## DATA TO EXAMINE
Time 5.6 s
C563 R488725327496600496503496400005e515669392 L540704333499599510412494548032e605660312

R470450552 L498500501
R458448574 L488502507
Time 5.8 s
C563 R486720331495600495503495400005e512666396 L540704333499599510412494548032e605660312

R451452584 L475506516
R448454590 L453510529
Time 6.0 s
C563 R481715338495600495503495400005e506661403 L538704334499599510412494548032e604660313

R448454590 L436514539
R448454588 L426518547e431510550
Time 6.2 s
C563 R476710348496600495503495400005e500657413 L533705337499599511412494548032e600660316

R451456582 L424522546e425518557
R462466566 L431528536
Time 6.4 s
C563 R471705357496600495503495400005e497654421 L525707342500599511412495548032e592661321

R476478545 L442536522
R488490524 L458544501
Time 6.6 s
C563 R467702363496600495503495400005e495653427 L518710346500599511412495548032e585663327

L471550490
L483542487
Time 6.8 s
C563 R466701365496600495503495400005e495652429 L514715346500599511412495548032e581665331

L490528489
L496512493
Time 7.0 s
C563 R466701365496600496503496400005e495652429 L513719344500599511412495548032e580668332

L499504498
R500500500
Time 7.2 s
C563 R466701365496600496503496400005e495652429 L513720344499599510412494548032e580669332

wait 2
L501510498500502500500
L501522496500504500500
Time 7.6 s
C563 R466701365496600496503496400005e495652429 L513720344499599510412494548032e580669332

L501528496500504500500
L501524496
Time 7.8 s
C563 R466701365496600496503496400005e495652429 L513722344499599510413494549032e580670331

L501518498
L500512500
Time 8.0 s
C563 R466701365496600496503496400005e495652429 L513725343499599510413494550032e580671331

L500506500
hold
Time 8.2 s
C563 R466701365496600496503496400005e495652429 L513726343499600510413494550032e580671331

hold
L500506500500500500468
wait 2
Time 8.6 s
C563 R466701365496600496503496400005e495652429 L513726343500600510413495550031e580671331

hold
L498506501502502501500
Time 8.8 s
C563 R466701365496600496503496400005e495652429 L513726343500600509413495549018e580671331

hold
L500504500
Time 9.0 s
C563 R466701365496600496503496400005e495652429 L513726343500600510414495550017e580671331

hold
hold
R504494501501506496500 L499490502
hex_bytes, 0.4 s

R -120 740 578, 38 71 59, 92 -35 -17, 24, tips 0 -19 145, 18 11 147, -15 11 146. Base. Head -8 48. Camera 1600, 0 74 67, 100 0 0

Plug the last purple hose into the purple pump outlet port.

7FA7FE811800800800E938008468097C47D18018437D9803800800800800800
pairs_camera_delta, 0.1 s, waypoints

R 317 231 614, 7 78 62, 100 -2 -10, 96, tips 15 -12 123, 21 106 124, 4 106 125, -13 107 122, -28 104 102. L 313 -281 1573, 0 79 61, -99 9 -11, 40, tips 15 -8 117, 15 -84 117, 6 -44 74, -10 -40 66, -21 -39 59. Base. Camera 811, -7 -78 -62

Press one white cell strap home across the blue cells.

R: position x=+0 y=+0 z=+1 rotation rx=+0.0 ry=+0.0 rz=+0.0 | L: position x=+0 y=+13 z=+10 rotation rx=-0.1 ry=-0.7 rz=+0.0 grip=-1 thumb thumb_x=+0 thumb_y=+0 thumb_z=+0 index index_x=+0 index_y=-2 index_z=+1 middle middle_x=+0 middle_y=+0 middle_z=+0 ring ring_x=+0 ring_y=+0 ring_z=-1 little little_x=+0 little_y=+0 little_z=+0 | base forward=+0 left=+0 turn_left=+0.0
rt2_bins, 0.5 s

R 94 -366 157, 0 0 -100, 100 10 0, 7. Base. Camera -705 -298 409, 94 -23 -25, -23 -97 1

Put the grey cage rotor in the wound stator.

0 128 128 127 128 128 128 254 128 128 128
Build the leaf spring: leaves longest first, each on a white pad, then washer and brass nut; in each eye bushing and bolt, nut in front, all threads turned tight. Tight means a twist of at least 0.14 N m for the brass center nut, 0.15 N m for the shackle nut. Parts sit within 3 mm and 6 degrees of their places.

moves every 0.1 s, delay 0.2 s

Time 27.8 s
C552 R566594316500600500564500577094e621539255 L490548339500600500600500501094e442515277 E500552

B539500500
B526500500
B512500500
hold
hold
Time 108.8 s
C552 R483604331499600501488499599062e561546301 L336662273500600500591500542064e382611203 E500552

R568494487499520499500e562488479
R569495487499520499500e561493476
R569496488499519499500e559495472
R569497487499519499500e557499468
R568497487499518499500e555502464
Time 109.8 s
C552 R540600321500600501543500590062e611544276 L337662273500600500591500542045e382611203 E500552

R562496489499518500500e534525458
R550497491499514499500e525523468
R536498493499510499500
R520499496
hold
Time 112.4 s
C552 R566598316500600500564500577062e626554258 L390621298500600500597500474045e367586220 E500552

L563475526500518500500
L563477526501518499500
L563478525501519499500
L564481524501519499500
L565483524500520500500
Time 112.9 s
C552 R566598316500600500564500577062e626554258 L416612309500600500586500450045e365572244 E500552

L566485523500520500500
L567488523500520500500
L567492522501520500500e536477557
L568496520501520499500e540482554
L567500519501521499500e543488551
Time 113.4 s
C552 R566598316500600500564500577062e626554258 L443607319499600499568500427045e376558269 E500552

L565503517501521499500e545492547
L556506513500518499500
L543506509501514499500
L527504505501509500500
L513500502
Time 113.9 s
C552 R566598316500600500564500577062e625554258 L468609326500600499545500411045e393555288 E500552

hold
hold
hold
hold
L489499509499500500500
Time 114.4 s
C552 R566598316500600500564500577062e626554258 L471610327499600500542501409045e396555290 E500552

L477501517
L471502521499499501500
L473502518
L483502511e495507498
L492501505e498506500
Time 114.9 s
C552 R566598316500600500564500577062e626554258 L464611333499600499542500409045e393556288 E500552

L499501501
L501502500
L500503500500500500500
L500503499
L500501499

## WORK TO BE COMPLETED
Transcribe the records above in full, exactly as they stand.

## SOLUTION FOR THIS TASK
Time 5.6 s
C563 R488725327496600496503496400005e515669392 L540704333499599510412494548032e605660312

R470450552 L498500501
R458448574 L488502507
Time 5.8 s
C563 R486720331495600495503495400005e512666396 L540704333499599510412494548032e605660312

R451452584 L475506516
R448454590 L453510529
Time 6.0 s
C563 R481715338495600495503495400005e506661403 L538704334499599510412494548032e604660313

R448454590 L436514539
R448454588 L426518547e431510550
Time 6.2 s
C563 R476710348496600495503495400005e500657413 L533705337499599511412494548032e600660316

R451456582 L424522546e425518557
R462466566 L431528536
Time 6.4 s
C563 R471705357496600495503495400005e497654421 L525707342500599511412495548032e592661321

R476478545 L442536522
R488490524 L458544501
Time 6.6 s
C563 R467702363496600495503495400005e495653427 L518710346500599511412495548032e585663327

L471550490
L483542487
Time 6.8 s
C563 R466701365496600495503495400005e495652429 L514715346500599511412495548032e581665331

L490528489
L496512493
Time 7.0 s
C563 R466701365496600496503496400005e495652429 L513719344500599511412495548032e580668332

L499504498
R500500500
Time 7.2 s
C563 R466701365496600496503496400005e495652429 L513720344499599510412494548032e580669332

wait 2
L501510498500502500500
L501522496500504500500
Time 7.6 s
C563 R466701365496600496503496400005e495652429 L513720344499599510412494548032e580669332

L501528496500504500500
L501524496
Time 7.8 s
C563 R466701365496600496503496400005e495652429 L513722344499599510413494549032e580670331

L501518498
L500512500
Time 8.0 s
C563 R466701365496600496503496400005e495652429 L513725343499599510413494550032e580671331

L500506500
hold
Time 8.2 s
C563 R466701365496600496503496400005e495652429 L513726343499600510413494550032e580671331

hold
L500506500500500500468
wait 2
Time 8.6 s
C563 R466701365496600496503496400005e495652429 L513726343500600510413495550031e580671331

hold
L498506501502502501500
Time 8.8 s
C563 R466701365496600496503496400005e495652429 L513726343500600509413495549018e580671331

hold
L500504500
Time 9.0 s
C563 R466701365496600496503496400005e495652429 L513726343500600510414495550017e580671331

hold
hold
R504494501501506496500 L499490502
hex_bytes, 0.4 s

R -120 740 578, 38 71 59, 92 -35 -17, 24, tips 0 -19 145, 18 11 147, -15 11 146. Base. Head -8 48. Camera 1600, 0 74 67, 100 0 0

Plug the last purple hose into the purple pump outlet port.

7FA7FE811800800800E938008468097C47D18018437D9803800800800800800
pairs_camera_delta, 0.1 s, waypoints

R 317 231 614, 7 78 62, 100 -2 -10, 96, tips 15 -12 123, 21 106 124, 4 106 125, -13 107 122, -28 104 102. L 313 -281 1573, 0 79 61, -99 9 -11, 40, tips 15 -8 117, 15 -84 117, 6 -44 74, -10 -40 66, -21 -39 59. Base. Camera 811, -7 -78 -62

Press one white cell strap home across the blue cells.

R: position x=+0 y=+0 z=+1 rotation rx=+0.0 ry=+0.0 rz=+0.0 | L: position x=+0 y=+13 z=+10 rotation rx=-0.1 ry=-0.7 rz=+0.0 grip=-1 thumb thumb_x=+0 thumb_y=+0 thumb_z=+0 index index_x=+0 index_y=-2 index_z=+1 middle middle_x=+0 middle_y=+0 middle_z=+0 ring ring_x=+0 ring_y=+0 ring_z=-1 little little_x=+0 little_y=+0 little_z=+0 | base forward=+0 left=+0 turn_left=+0.0
rt2_bins, 0.5 s

R 94 -366 157, 0 0 -100, 100 10 0, 7. Base. Camera -705 -298 409, 94 -23 -25, -23 -97 1

Put the grey cage rotor in the wound stator.

0 128 128 127 128 128 128 254 128 128 128
Build the leaf spring: leaves longest first, each on a white pad, then washer and brass nut; in each eye bushing and bolt, nut in front, all threads turned tight. Tight means a twist of at least 0.14 N m for the brass center nut, 0.15 N m for the shackle nut. Parts sit within 3 mm and 6 degrees of their places.

moves every 0.1 s, delay 0.2 s

Time 27.8 s
C552 R566594316500600500564500577094e621539255 L490548339500600500600500501094e442515277 E500552

B539500500
B526500500
B512500500
hold
hold
Time 108.8 s
C552 R483604331499600501488499599062e561546301 L336662273500600500591500542064e382611203 E500552

R568494487499520499500e562488479
R569495487499520499500e561493476
R569496488499519499500e559495472
R569497487499519499500e557499468
R568497487499518499500e555502464
Time 109.8 s
C552 R540600321500600501543500590062e611544276 L337662273500600500591500542045e382611203 E500552

R562496489499518500500e534525458
R550497491499514499500e525523468
R536498493499510499500
R520499496
hold
Time 112.4 s
C552 R566598316500600500564500577062e626554258 L390621298500600500597500474045e367586220 E500552

L563475526500518500500
L563477526501518499500
L563478525501519499500
L564481524501519499500
L565483524500520500500
Time 112.9 s
C552 R566598316500600500564500577062e626554258 L416612309500600500586500450045e365572244 E500552

L566485523500520500500
L567488523500520500500
L567492522501520500500e536477557
L568496520501520499500e540482554
L567500519501521499500e543488551
Time 113.4 s
C552 R566598316500600500564500577062e626554258 L443607319499600499568500427045e376558269 E500552

L565503517501521499500e545492547
L556506513500518499500
L543506509501514499500
L527504505501509500500
L513500502
Time 113.9 s
C552 R566598316500600500564500577062e625554258 L468609326500600499545500411045e393555288 E500552

hold
hold
hold
hold
L489499509499500500500
Time 114.4 s
C552 R566598316500600500564500577062e626554258 L471610327499600500542501409045e396555290 E500552

L477501517
L471502521499499501500
L473502518
L483502511e495507498
L492501505e498506500
Time 114.9 s
C552 R566598316500600500564500577062e626554258 L464611333499600499542500409045e393556288 E500552

L499501501
L501502500
L500503500500500500500
L500503499
L500501499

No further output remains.